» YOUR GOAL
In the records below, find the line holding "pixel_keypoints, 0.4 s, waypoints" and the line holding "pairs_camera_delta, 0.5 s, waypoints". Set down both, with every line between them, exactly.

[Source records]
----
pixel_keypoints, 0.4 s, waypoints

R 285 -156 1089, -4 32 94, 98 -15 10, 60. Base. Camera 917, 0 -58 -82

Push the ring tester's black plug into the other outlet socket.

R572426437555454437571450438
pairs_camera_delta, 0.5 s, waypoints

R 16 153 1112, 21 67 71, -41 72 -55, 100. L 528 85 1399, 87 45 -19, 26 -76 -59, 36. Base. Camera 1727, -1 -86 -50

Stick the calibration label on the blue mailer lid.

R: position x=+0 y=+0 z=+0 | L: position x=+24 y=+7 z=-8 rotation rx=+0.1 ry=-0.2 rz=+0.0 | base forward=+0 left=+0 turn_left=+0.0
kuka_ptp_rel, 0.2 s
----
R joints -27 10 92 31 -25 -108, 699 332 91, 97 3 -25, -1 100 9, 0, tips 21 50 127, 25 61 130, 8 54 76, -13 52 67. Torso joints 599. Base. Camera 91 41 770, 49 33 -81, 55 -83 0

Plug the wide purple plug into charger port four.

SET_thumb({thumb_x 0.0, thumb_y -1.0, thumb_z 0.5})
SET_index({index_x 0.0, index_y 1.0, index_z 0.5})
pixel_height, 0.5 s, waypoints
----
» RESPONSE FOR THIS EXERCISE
pixel_keypoints, 0.4 s, waypoints

R 285 -156 1089, -4 32 94, 98 -15 10, 60. Base. Camera 917, 0 -58 -82

Push the ring tester's black plug into the other outlet socket.

R572426437555454437571450438
pairs_camera_delta, 0.5 s, waypoints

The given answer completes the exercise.